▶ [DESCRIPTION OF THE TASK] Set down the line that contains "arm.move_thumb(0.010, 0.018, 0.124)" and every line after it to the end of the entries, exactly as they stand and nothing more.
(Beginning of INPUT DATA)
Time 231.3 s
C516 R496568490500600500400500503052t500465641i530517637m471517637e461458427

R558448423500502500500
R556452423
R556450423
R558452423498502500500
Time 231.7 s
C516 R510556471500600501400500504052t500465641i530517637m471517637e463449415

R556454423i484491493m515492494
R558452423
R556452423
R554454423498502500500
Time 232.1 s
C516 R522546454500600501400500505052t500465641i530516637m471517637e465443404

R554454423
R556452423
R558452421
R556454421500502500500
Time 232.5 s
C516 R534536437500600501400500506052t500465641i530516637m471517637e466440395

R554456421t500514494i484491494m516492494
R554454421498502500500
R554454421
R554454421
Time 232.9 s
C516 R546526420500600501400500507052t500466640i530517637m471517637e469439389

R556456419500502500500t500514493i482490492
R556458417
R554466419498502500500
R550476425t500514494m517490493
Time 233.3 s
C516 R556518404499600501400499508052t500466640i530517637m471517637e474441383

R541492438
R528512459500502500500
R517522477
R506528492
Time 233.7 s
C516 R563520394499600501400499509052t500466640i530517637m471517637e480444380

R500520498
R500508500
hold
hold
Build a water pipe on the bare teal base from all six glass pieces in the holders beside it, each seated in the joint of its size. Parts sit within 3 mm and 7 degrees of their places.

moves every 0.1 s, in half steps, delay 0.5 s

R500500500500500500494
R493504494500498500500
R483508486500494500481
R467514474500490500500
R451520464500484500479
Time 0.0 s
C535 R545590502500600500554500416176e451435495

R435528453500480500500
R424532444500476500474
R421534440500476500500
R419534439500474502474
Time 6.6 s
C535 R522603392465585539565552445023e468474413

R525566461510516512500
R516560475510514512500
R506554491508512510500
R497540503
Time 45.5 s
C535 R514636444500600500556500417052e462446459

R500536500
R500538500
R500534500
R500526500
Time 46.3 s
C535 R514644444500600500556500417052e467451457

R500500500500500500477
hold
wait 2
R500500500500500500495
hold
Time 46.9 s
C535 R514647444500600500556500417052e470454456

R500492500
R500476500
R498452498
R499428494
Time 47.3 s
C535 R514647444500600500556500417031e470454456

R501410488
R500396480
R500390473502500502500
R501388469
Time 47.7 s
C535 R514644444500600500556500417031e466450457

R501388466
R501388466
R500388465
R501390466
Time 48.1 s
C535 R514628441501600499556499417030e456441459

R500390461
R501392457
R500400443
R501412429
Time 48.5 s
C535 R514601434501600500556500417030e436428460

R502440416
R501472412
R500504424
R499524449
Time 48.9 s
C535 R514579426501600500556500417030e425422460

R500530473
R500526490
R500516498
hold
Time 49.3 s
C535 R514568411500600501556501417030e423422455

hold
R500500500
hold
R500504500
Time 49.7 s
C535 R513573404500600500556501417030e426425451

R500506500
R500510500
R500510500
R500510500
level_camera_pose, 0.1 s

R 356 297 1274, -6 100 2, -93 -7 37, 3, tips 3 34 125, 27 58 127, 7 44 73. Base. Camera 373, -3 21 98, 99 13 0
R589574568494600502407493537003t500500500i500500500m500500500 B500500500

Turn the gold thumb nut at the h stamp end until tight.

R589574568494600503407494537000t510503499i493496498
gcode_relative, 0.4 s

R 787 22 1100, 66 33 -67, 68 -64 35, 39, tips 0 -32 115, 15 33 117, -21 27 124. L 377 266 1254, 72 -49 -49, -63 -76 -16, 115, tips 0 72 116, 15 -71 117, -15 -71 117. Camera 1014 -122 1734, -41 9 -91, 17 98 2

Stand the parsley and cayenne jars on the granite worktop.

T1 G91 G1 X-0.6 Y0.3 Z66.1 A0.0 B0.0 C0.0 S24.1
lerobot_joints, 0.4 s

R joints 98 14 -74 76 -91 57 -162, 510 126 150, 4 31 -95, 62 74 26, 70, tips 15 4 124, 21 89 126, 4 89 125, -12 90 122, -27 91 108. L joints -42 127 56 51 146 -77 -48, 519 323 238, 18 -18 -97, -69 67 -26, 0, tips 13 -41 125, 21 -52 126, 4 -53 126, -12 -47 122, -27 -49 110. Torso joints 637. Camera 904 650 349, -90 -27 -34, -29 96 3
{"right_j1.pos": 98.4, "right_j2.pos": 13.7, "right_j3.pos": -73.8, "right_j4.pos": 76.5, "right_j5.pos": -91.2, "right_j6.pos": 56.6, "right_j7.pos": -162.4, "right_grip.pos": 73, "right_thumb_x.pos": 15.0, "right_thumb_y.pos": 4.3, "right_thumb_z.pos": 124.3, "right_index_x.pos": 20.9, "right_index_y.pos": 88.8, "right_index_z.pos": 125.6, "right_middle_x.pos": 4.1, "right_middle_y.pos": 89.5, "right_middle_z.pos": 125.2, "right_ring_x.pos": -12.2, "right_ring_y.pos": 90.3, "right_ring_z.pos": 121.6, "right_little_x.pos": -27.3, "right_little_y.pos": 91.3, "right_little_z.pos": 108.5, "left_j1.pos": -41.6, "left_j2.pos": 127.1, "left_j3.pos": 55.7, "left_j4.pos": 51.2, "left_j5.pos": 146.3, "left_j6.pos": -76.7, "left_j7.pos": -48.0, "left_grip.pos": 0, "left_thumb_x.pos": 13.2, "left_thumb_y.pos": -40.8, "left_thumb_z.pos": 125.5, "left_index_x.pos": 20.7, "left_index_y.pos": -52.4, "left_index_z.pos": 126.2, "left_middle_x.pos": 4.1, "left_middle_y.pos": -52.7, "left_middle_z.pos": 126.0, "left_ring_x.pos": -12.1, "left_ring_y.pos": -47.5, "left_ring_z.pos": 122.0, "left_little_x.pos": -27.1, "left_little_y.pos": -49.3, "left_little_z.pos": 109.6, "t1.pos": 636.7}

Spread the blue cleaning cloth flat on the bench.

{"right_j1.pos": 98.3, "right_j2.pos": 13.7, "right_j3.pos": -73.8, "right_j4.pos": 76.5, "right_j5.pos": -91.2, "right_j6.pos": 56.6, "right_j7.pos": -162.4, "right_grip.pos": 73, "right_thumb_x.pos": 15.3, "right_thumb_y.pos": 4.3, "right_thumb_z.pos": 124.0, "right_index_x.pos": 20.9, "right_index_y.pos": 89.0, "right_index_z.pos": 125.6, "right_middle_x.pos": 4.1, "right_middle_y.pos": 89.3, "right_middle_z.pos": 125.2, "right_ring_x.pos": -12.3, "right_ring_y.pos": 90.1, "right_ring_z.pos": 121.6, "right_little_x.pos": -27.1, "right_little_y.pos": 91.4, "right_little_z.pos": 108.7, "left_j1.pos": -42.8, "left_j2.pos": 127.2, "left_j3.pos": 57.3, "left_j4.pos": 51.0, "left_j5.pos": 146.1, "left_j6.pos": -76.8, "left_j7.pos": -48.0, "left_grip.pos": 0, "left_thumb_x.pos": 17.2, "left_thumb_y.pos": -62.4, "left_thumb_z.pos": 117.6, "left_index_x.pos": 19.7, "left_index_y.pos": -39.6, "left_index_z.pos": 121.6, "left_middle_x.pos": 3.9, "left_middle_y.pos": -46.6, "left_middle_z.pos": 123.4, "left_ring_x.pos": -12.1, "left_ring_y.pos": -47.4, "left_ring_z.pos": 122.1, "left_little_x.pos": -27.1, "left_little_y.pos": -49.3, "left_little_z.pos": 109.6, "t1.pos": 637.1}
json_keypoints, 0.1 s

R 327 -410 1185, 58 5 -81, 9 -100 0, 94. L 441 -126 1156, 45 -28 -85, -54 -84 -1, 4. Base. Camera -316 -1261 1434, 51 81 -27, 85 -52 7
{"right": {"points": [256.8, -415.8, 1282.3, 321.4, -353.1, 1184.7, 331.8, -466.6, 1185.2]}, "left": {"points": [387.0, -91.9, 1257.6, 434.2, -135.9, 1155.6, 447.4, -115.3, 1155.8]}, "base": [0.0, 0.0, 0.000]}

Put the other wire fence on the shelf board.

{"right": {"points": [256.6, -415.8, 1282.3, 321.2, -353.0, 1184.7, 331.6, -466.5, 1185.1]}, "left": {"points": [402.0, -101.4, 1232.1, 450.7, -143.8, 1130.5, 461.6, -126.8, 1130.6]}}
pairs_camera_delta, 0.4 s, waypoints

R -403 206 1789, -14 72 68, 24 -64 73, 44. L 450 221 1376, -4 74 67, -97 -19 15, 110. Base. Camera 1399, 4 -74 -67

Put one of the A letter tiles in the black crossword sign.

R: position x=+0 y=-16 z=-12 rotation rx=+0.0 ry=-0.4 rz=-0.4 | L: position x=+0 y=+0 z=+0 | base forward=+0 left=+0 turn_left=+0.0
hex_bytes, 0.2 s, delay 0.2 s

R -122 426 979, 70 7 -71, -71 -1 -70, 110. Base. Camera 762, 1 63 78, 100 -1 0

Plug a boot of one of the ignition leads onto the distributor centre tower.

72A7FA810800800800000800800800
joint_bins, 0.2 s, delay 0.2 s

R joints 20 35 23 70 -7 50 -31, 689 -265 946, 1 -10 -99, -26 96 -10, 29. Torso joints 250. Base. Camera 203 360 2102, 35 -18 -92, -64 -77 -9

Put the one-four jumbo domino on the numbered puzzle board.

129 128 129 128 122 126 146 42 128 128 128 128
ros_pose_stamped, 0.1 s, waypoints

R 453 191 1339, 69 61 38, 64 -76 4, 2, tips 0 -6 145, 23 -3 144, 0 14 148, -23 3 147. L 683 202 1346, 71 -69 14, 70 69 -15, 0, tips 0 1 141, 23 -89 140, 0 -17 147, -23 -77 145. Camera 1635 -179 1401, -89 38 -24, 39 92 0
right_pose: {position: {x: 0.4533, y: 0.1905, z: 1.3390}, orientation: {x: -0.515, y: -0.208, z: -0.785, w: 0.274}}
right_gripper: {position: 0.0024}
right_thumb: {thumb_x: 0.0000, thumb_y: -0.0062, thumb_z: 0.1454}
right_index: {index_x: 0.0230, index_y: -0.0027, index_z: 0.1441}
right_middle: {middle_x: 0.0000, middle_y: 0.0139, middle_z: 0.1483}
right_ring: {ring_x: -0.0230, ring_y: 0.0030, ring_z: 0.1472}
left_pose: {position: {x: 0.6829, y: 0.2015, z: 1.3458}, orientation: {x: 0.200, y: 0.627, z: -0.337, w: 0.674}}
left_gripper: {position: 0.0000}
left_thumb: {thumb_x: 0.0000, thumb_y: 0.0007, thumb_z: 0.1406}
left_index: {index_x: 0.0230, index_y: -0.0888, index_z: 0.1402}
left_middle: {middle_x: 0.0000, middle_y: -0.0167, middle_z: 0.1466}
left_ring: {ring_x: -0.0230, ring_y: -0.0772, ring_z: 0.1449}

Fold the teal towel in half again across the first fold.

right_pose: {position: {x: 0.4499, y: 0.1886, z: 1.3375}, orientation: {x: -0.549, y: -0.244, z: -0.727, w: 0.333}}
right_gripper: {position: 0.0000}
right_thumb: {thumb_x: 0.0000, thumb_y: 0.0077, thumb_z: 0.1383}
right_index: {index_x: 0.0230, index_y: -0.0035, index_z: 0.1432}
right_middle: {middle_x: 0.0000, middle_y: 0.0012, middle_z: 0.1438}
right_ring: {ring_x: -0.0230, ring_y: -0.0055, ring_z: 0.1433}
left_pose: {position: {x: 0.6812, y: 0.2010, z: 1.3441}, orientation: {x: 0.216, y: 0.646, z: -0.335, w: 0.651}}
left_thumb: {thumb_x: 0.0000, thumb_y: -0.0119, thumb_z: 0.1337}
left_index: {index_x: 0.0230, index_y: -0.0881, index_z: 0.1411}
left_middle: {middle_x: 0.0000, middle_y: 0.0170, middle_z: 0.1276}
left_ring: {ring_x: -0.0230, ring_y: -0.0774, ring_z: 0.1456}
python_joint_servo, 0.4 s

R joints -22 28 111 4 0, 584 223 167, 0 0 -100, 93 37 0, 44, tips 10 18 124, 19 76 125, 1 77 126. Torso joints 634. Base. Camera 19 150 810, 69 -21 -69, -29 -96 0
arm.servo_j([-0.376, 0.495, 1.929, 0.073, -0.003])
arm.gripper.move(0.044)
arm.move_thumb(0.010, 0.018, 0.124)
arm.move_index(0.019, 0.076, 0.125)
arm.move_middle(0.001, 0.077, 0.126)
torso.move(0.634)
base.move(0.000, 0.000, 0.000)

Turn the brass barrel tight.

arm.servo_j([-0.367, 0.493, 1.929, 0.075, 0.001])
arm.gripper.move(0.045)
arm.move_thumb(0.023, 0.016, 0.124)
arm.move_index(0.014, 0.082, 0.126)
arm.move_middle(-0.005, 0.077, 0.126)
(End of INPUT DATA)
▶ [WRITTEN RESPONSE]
arm.move_thumb(0.010, 0.018, 0.124)
arm.move_index(0.019, 0.076, 0.125)
arm.move_middle(0.001, 0.077, 0.126)
torso.move(0.634)
base.move(0.000, 0.000, 0.000)

Turn the brass barrel tight.

arm.servo_j([-0.367, 0.493, 1.929, 0.075, 0.001])
arm.gripper.move(0.045)
arm.move_thumb(0.023, 0.016, 0.124)
arm.move_index(0.014, 0.082, 0.126)
arm.move_middle(-0.005, 0.077, 0.126)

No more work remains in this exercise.